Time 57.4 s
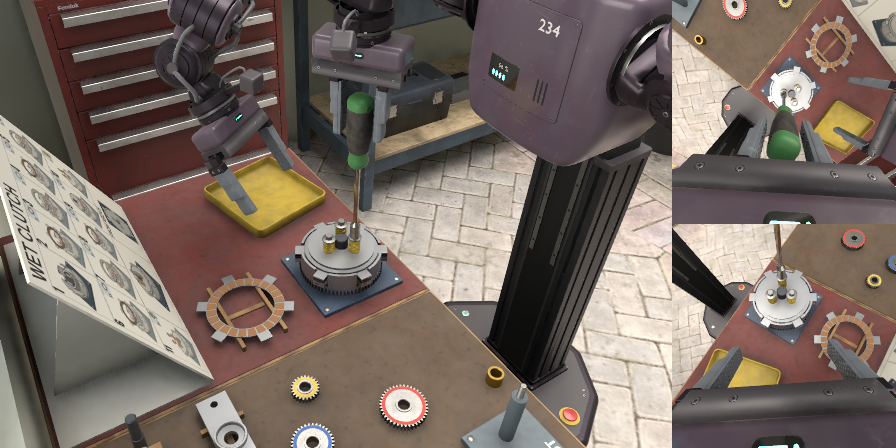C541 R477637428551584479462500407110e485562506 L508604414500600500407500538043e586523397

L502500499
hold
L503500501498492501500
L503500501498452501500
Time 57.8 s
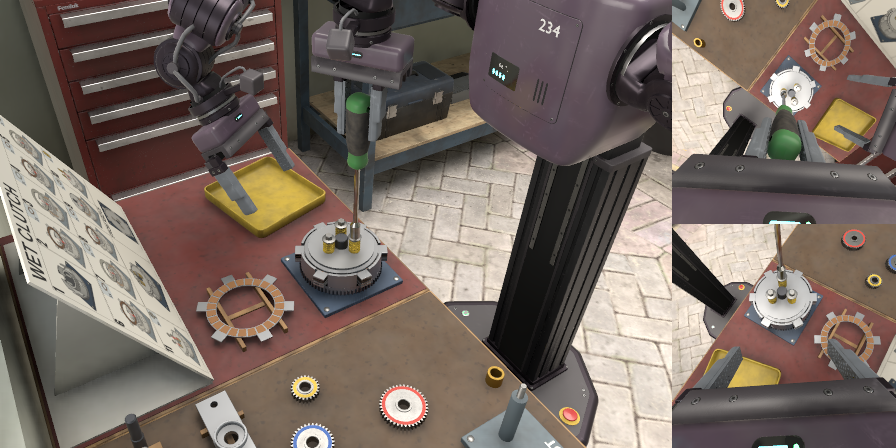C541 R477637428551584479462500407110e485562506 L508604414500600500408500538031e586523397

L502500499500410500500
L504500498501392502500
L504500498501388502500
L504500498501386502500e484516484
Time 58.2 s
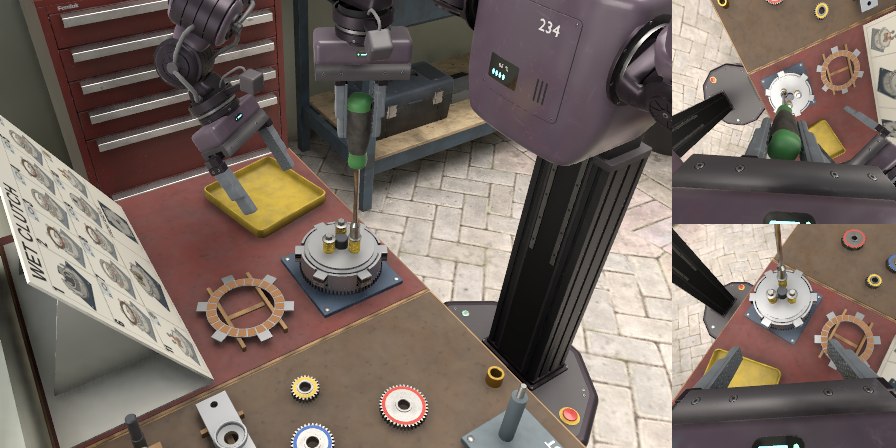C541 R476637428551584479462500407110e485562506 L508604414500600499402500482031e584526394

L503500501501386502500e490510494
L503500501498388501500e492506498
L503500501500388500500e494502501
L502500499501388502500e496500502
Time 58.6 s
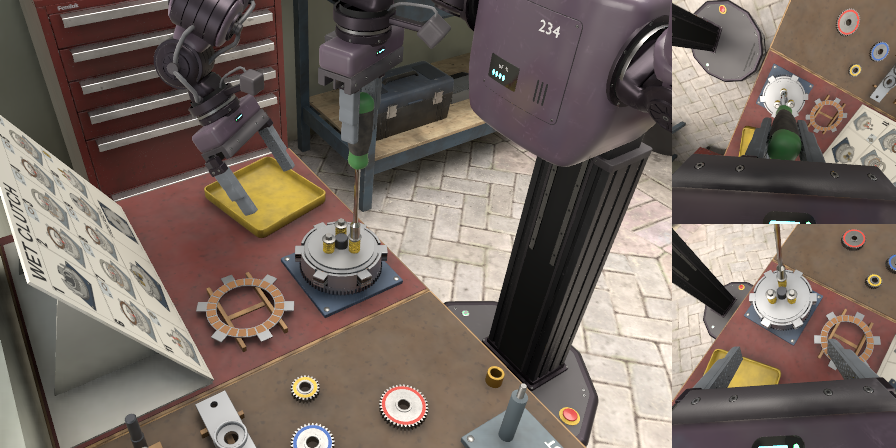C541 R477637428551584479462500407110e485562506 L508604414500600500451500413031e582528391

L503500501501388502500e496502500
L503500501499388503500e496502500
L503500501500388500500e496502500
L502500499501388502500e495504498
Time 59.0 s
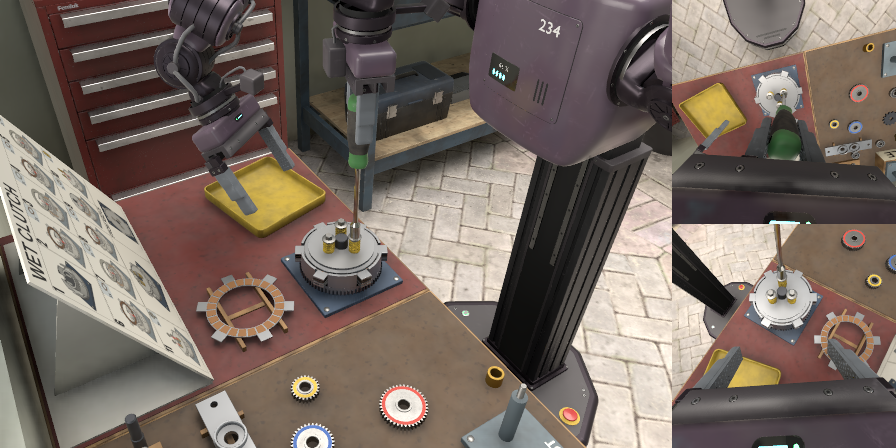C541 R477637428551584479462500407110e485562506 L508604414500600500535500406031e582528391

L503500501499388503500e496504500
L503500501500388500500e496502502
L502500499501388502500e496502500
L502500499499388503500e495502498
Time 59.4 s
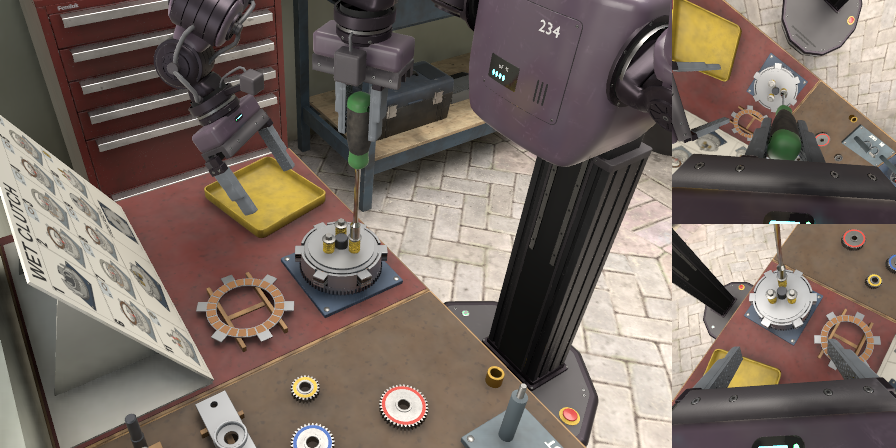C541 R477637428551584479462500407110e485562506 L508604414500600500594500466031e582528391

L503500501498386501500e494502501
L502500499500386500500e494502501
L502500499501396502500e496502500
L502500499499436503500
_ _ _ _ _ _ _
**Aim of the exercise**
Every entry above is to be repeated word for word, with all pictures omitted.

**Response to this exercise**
Time 57.4 s
C541 R477637428551584479462500407110e485562506 L508604414500600500407500538043e586523397

L502500499
hold
L503500501498492501500
L503500501498452501500
Time 57.8 s
C541 R477637428551584479462500407110e485562506 L508604414500600500408500538031e586523397

L502500499500410500500
L504500498501392502500
L504500498501388502500
L504500498501386502500e484516484
Time 58.2 s
C541 R476637428551584479462500407110e485562506 L508604414500600499402500482031e584526394

L503500501501386502500e490510494
L503500501498388501500e492506498
L503500501500388500500e494502501
L502500499501388502500e496500502
Time 58.6 s
C541 R477637428551584479462500407110e485562506 L508604414500600500451500413031e582528391

L503500501501388502500e496502500
L503500501499388503500e496502500
L503500501500388500500e496502500
L502500499501388502500e495504498
Time 59.0 s
C541 R477637428551584479462500407110e485562506 L508604414500600500535500406031e582528391

L503500501499388503500e496504500
L503500501500388500500e496502502
L502500499501388502500e496502500
L502500499499388503500e495502498
Time 59.4 s
C541 R477637428551584479462500407110e485562506 L508604414500600500594500466031e582528391

L503500501498386501500e494502501
L502500499500386500500e494502501
L502500499501396502500e496502500
L502500499499436503500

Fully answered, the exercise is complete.